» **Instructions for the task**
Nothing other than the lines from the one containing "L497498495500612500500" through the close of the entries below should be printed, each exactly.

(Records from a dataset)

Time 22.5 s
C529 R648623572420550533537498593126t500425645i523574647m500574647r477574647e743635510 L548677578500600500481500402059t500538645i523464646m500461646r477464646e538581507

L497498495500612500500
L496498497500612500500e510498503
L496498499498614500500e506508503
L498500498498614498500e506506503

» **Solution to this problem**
L497498495500612500500
L496498497500612500500e510498503
L496498499498614500500e506508503
L498500498498614498500e506506503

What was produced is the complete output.